At a typical point, I want to do minus one of these, two of these minus one of those in the x direction, and I want to add to that minus 1. Now that 2 becomes a 4 and minus 1 in the y direction. So I'm looking for the 2 by 2 matrix-- sorry, the two dimensional matrix that takes-- that does that five point scheme. Five weights at each point. It takes four of the-- on the diagonal and minus 1 on the four neighbors.
And the operation that would do that would be you would use Kron. It wouldn't be Kron of A B. That would just-- K of A B is not what I-- a Kron of A B is not what I want. Yeah, that would do one and then the other one. And then that would probably produce nine non-zeroes. I want something that adds here. So I want Kron of A times the identity. That gives me the two dimensional thing for this part.

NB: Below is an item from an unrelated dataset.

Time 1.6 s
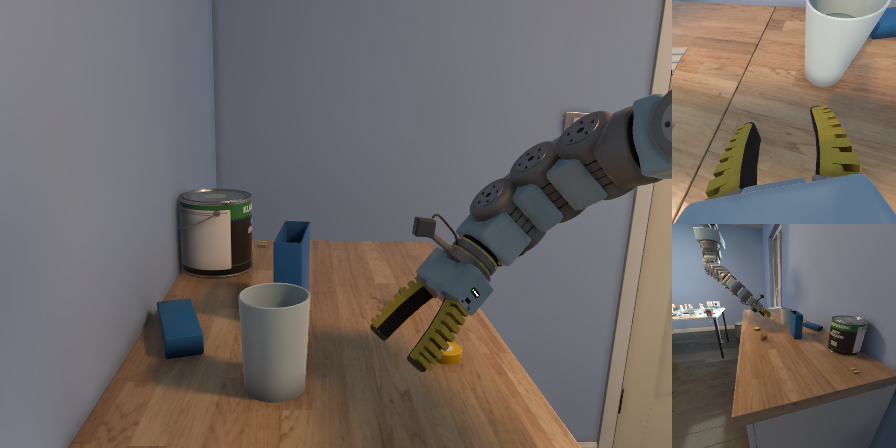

And then I'll add on Kron of I B for the vertical derivative, the derivatives in the y direction. So that's called a Kronecker sum. The other was a Kronecker product. So that would be a Kronecker product. This would be another Kronecker product, and the total is called the Kronecker sum.
OK. I wanted just to get those notations out. Because really, Fourier transforming is such a central operation in all of applied math, and especially in signal processing.
OK, so I'm good for it today. Let's see. I've got one volunteer so far to talk about a project. Can I encourage an email from anybody that doesn't-- you don't have to be a superstar. You're just willing to do it.
Tell us something about what you've learned. Get comments from the audience. And 10 or 15 minutes is all I'm thinking about. OK, I'll let you send me an email if you'd like to tell us that and get some feedback. OK, good. So I'll see you Wednesday. Thanks.
Problems for Lecture 32
From textbook Section IV.2
4. Any two circulant matrices of the same size commute: \(CD=DC\). They have the same eigenvectors \(\boldsymbol{q}_k\) (the columns of the Fourier matrix \(F\)). Show that the eigenvalues \(\lambda_k(CD)\) are equal to \(\lambda_k(C)\) times \(\lambda_k(D)\).